The disaster of the 1970s: truisms in need of challenge?

As I noted previously in relation to the 1983 election campaign there is a tendency in political analysis to accept truisms which are historically inaccurate or at least highly incomplete.

One of the recent manifestations of this tendency (also related to the current Labour leadership campaign) is that Corbyn is going to take the UK back to the 1970s: the implication being that this would be dreadful. Whilst I make no comment on whether or not Corbyn would do this, nor the advisability of a Corbyn victory, the idea that the 1970s were dreadful is another example of an incomplete and possibly inaccurate truism.

There are many significant bad memories from the 1970s. There was the three day week when the coal miners paralysed the country and there were regular power cuts. There was also the IMF loan, inflation at 25% and the Winter of Discontent: though the discontent was not as widespread nor as severe as often thought; only in one area were there problems with burials, that for only two weeks due to unofficial industrial action.

During the 1970s the rise in GDP was not dissimilar to that in the preceding decades: the highest rate of growth in the UK since the war was in 1973 and the recessions of the 1970s were significantly less severe than that of 2008/9.

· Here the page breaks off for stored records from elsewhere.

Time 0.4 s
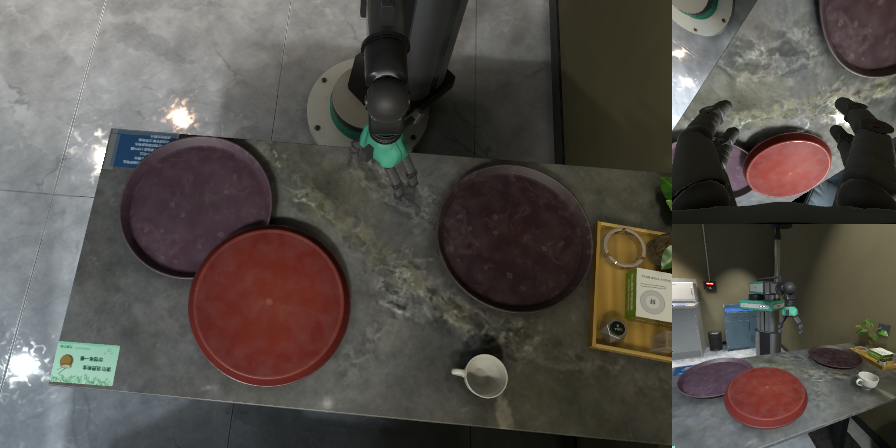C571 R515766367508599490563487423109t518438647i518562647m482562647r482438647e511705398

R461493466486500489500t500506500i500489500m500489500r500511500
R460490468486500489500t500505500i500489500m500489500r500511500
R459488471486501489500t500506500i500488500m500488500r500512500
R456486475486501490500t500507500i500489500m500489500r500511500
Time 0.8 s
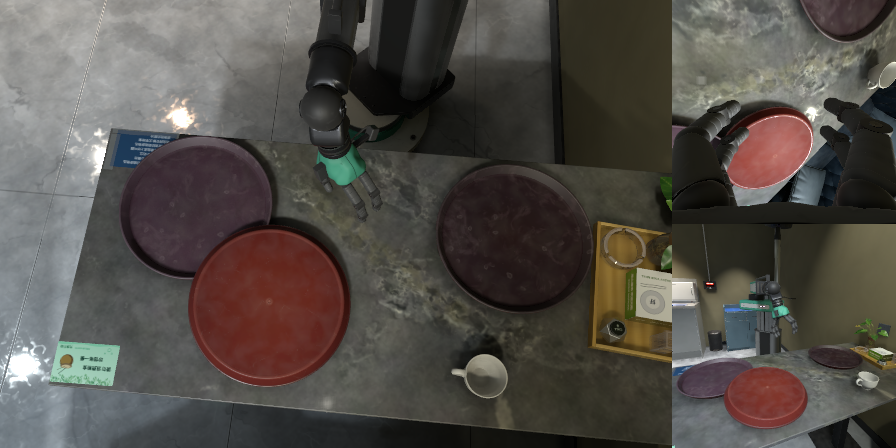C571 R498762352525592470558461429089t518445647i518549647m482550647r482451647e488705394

There were also a series of different phases to the 1970s with a boom, excess inflation and recession (see here for a brief economic history). The huge rise in the price of oil following the Yom Kippur War of 1973 was the major cause of the economic downturn in the middle of the decade.

Despite the economic problems Britain also ran significant balance of payments surpluses during much of the period (it is only since the 1980s that Britain has persistently imported more than it exports) and in 1978 the standard of living rose 6.4% in one year.

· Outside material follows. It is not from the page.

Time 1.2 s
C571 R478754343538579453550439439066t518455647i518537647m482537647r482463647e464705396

The reality of the 1970s was mixed: arguably more mixed than many of the preceding decades (the 1980s were also mixed). The living standards of British people rose significantly as compared to the 1950s and even 1960s. It was a decade of increased opportunities with greater spending power and the beginning of what is now regarded as standard activities such as foreign holidays for those other than the rich.

Cleary there were major economic problems and very major issues with British manufacturing industries centring around productivity and industrial relations. There is no doubt that these issues needed to be addressed. It is unclear, however, to what extent the Thatcherite solution of simply shedding these manufacturing jobs (a policy continued under Tony Blair) was entirely the correct one: to a large extent Thatcher was able to use North Sea oil revenues to finance much of her agenda – without it the 1980s boom would have been much more difficult.

As I suggested in the last essay what happens in politics tends to become seen as the only thing that could conceivably have happened. In addition certain truisms develop which are fairly collectively adhered to until challenged by historians (in that politics and journalism are not an accurate first draft of history). There were undoubtedly major problems during the 1970s and many of the changes in the 1980s may well have been beneficial. However, to paint the 1970s as an unremitting national disaster followed by the almost unalloyed success of the 1980s is incomplete. And misleading In addition there were other paths which might have been followed in the 1980s which might also have brought the same or even greater prosperity with a similar mixed economy model to the 1970s.

The reality (which in some ways is all that matters) is that Thatcher won in 1979 and ushered in the era of Thatcherism. However, had Callaghan gone to the country in 1978 when he would almost certainly have won, history would have been different but not necessarily less prosperous.

Finally and most crushingly, however, is the final proof that the 1970s were actually good: the Space Hopper – I rest my case.